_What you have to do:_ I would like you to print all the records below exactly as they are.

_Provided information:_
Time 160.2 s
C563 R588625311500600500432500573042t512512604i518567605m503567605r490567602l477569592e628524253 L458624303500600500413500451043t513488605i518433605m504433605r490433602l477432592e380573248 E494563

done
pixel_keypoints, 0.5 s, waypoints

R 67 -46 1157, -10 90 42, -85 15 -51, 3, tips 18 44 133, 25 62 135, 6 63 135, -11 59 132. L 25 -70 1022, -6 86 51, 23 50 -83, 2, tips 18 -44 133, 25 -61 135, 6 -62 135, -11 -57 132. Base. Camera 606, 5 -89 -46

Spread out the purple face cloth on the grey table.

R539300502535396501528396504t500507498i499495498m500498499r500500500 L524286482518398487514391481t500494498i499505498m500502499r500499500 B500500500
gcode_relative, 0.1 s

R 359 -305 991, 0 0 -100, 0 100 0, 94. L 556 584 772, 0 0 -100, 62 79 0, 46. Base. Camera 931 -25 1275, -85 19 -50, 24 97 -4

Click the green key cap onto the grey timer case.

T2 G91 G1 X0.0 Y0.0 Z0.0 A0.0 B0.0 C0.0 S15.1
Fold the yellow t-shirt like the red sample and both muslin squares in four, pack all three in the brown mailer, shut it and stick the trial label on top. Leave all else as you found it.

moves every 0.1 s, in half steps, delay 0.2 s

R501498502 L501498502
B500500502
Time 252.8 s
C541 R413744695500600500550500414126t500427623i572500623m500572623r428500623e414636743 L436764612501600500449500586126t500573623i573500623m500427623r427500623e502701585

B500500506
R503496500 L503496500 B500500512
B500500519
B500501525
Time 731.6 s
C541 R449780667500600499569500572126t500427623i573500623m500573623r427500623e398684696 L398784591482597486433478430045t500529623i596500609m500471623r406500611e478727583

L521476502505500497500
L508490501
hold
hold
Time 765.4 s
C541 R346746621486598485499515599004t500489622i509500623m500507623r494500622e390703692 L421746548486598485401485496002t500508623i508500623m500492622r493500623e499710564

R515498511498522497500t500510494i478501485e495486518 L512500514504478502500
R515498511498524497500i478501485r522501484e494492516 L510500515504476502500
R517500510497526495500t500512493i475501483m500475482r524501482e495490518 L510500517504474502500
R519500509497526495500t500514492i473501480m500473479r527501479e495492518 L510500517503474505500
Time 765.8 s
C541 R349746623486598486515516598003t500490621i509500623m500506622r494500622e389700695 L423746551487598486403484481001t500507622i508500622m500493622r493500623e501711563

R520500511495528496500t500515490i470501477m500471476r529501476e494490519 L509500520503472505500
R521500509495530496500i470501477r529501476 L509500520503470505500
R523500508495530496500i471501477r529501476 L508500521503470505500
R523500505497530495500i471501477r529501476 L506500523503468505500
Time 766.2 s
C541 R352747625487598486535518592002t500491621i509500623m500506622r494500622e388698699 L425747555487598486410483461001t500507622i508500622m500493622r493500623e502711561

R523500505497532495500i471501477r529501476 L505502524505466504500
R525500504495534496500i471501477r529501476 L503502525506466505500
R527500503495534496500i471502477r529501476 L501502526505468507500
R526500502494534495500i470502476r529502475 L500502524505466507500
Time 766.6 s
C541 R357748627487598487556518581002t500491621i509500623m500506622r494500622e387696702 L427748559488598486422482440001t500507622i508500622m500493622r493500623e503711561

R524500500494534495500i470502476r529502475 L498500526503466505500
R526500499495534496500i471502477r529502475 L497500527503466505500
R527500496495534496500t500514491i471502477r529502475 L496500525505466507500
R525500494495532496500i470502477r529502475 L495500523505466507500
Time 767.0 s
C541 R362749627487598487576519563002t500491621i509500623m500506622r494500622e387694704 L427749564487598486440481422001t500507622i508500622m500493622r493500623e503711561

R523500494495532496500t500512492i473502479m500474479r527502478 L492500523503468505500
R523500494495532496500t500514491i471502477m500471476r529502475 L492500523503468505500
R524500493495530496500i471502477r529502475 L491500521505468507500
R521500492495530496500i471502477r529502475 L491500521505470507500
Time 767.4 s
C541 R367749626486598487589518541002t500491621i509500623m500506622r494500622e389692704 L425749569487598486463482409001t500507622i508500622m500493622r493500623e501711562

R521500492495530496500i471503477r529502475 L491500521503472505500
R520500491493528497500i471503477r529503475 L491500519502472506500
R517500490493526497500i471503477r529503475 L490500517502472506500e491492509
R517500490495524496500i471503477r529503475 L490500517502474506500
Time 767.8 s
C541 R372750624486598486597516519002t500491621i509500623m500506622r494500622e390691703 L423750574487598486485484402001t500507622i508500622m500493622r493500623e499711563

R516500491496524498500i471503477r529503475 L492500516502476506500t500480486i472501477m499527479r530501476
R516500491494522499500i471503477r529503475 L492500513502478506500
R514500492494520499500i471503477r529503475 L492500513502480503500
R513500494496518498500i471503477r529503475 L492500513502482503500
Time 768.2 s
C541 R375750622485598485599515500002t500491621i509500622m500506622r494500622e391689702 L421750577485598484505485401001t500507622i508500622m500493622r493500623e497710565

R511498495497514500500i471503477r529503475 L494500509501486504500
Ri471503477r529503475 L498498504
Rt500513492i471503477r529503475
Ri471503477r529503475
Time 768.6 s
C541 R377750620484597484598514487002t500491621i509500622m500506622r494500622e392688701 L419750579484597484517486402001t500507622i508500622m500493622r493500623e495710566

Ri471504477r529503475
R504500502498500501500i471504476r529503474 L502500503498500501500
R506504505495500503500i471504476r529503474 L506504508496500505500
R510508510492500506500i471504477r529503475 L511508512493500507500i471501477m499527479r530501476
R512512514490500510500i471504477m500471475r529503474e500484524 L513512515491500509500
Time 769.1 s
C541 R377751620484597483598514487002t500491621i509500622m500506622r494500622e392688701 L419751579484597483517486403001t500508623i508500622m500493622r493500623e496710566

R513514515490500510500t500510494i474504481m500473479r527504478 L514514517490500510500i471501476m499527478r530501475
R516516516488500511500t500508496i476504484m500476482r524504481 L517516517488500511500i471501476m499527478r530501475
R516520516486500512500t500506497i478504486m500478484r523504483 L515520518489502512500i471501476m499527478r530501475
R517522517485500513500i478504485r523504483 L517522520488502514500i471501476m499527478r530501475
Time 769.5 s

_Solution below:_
Time 160.2 s
C563 R588625311500600500432500573042t512512604i518567605m503567605r490567602l477569592e628524253 L458624303500600500413500451043t513488605i518433605m504433605r490433602l477432592e380573248 E494563

done
pixel_keypoints, 0.5 s, waypoints

R 67 -46 1157, -10 90 42, -85 15 -51, 3, tips 18 44 133, 25 62 135, 6 63 135, -11 59 132. L 25 -70 1022, -6 86 51, 23 50 -83, 2, tips 18 -44 133, 25 -61 135, 6 -62 135, -11 -57 132. Base. Camera 606, 5 -89 -46

Spread out the purple face cloth on the grey table.

R539300502535396501528396504t500507498i499495498m500498499r500500500 L524286482518398487514391481t500494498i499505498m500502499r500499500 B500500500
gcode_relative, 0.1 s

R 359 -305 991, 0 0 -100, 0 100 0, 94. L 556 584 772, 0 0 -100, 62 79 0, 46. Base. Camera 931 -25 1275, -85 19 -50, 24 97 -4

Click the green key cap onto the grey timer case.

T2 G91 G1 X0.0 Y0.0 Z0.0 A0.0 B0.0 C0.0 S15.1
Fold the yellow t-shirt like the red sample and both muslin squares in four, pack all three in the brown mailer, shut it and stick the trial label on top. Leave all else as you found it.

moves every 0.1 s, in half steps, delay 0.2 s

R501498502 L501498502
B500500502
Time 252.8 s
C541 R413744695500600500550500414126t500427623i572500623m500572623r428500623e414636743 L436764612501600500449500586126t500573623i573500623m500427623r427500623e502701585

B500500506
R503496500 L503496500 B500500512
B500500519
B500501525
Time 731.6 s
C541 R449780667500600499569500572126t500427623i573500623m500573623r427500623e398684696 L398784591482597486433478430045t500529623i596500609m500471623r406500611e478727583

L521476502505500497500
L508490501
hold
hold
Time 765.4 s
C541 R346746621486598485499515599004t500489622i509500623m500507623r494500622e390703692 L421746548486598485401485496002t500508623i508500623m500492622r493500623e499710564

R515498511498522497500t500510494i478501485e495486518 L512500514504478502500
R515498511498524497500i478501485r522501484e494492516 L510500515504476502500
R517500510497526495500t500512493i475501483m500475482r524501482e495490518 L510500517504474502500
R519500509497526495500t500514492i473501480m500473479r527501479e495492518 L510500517503474505500
Time 765.8 s
C541 R349746623486598486515516598003t500490621i509500623m500506622r494500622e389700695 L423746551487598486403484481001t500507622i508500622m500493622r493500623e501711563

R520500511495528496500t500515490i470501477m500471476r529501476e494490519 L509500520503472505500
R521500509495530496500i470501477r529501476 L509500520503470505500
R523500508495530496500i471501477r529501476 L508500521503470505500
R523500505497530495500i471501477r529501476 L506500523503468505500
Time 766.2 s
C541 R352747625487598486535518592002t500491621i509500623m500506622r494500622e388698699 L425747555487598486410483461001t500507622i508500622m500493622r493500623e502711561

R523500505497532495500i471501477r529501476 L505502524505466504500
R525500504495534496500i471501477r529501476 L503502525506466505500
R527500503495534496500i471502477r529501476 L501502526505468507500
R526500502494534495500i470502476r529502475 L500502524505466507500
Time 766.6 s
C541 R357748627487598487556518581002t500491621i509500623m500506622r494500622e387696702 L427748559488598486422482440001t500507622i508500622m500493622r493500623e503711561

R524500500494534495500i470502476r529502475 L498500526503466505500
R526500499495534496500i471502477r529502475 L497500527503466505500
R527500496495534496500t500514491i471502477r529502475 L496500525505466507500
R525500494495532496500i470502477r529502475 L495500523505466507500
Time 767.0 s
C541 R362749627487598487576519563002t500491621i509500623m500506622r494500622e387694704 L427749564487598486440481422001t500507622i508500622m500493622r493500623e503711561

R523500494495532496500t500512492i473502479m500474479r527502478 L492500523503468505500
R523500494495532496500t500514491i471502477m500471476r529502475 L492500523503468505500
R524500493495530496500i471502477r529502475 L491500521505468507500
R521500492495530496500i471502477r529502475 L491500521505470507500
Time 767.4 s
C541 R367749626486598487589518541002t500491621i509500623m500506622r494500622e389692704 L425749569487598486463482409001t500507622i508500622m500493622r493500623e501711562

R521500492495530496500i471503477r529502475 L491500521503472505500
R520500491493528497500i471503477r529503475 L491500519502472506500
R517500490493526497500i471503477r529503475 L490500517502472506500e491492509
R517500490495524496500i471503477r529503475 L490500517502474506500
Time 767.8 s
C541 R372750624486598486597516519002t500491621i509500623m500506622r494500622e390691703 L423750574487598486485484402001t500507622i508500622m500493622r493500623e499711563

R516500491496524498500i471503477r529503475 L492500516502476506500t500480486i472501477m499527479r530501476
R516500491494522499500i471503477r529503475 L492500513502478506500
R514500492494520499500i471503477r529503475 L492500513502480503500
R513500494496518498500i471503477r529503475 L492500513502482503500
Time 768.2 s
C541 R375750622485598485599515500002t500491621i509500622m500506622r494500622e391689702 L421750577485598484505485401001t500507622i508500622m500493622r493500623e497710565

R511498495497514500500i471503477r529503475 L494500509501486504500
Ri471503477r529503475 L498498504
Rt500513492i471503477r529503475
Ri471503477r529503475
Time 768.6 s
C541 R377750620484597484598514487002t500491621i509500622m500506622r494500622e392688701 L419750579484597484517486402001t500507622i508500622m500493622r493500623e495710566

Ri471504477r529503475
R504500502498500501500i471504476r529503474 L502500503498500501500
R506504505495500503500i471504476r529503474 L506504508496500505500
R510508510492500506500i471504477r529503475 L511508512493500507500i471501477m499527479r530501476
R512512514490500510500i471504477m500471475r529503474e500484524 L513512515491500509500
Time 769.1 s
C541 R377751620484597483598514487002t500491621i509500622m500506622r494500622e392688701 L419751579484597483517486403001t500508623i508500622m500493622r493500623e496710566

R513514515490500510500t500510494i474504481m500473479r527504478 L514514517490500510500i471501476m499527478r530501475
R516516516488500511500t500508496i476504484m500476482r524504481 L517516517488500511500i471501476m499527478r530501475
R516520516486500512500t500506497i478504486m500478484r523504483 L515520518489502512500i471501476m499527478r530501475
R517522517485500513500i478504485r523504483 L517522520488502514500i471501476m499527478r530501475
Time 769.5 s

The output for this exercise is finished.